Sacrificato il tratto D per completare
il tragitto che va da Cesano Maderno a Usmate
Lombardia garante del prestito da 2 miliardi

di Sara Monaci

Cronoprogramma. Per Pedemontana è stato fissato un nuovo cronoprogramma: l'obiettivo per il completamento dell'opera è adesso il 2026

4' di lettura

C’è un nuovo percorso e una nuova data per la Pedemontana, la grande incompiuta lombarda e tra le più “lente” d’Italia. Ora che la Regione Lombardia è entrata in maggioranza dentro il capitale societario, fornendo così maggiori garanzie alle banche finanziatrici, è stato fissato un nuovo cronoprogramma e definito un progetto in versione ridotta: l’obiettivo per il completamento dell’opera è adesso il 2026, l’anno delle Olimpiadi invernali Milano-Cortina, ma con 17 chilometri in meno.

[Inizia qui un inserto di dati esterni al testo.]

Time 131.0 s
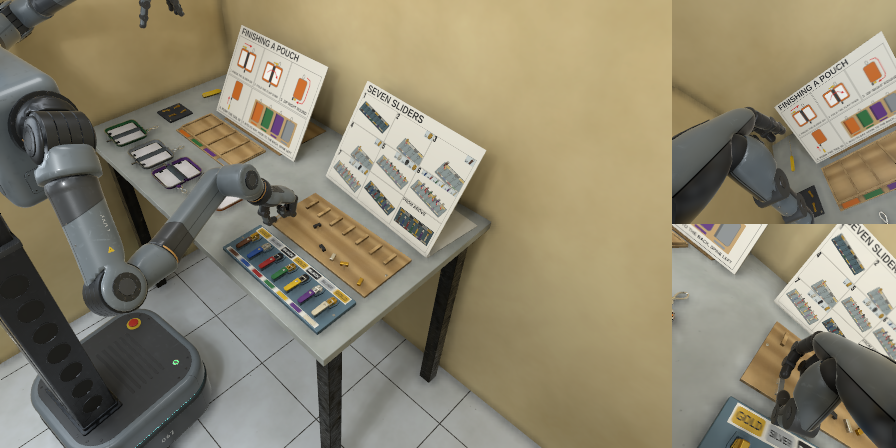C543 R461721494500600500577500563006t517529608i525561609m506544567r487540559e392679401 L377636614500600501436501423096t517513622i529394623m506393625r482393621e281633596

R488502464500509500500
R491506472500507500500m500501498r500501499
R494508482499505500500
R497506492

L’opera era già finita in un altro dossier, quello dell’Expo 2015, ma per quella data ci si dovette accontentare del primo tratto con l’aggiunta dello svincolo di Lomazzo. E poi di nuovo tutto fermo, per due ragioni: mancanza di risorse e un lungo contenzioso con Strabag, vincitrice del secondo lotto, che per anni ha chiesto cifre enormi di extracosti. Le due problematiche ad un certo punto erano collegate: con un braccio di ferro tra società così lungo e oneroso, le banche hanno preferito chiudere i rubinetti. Dopo anni ora potrebbero esserci i presupposti per ripartire.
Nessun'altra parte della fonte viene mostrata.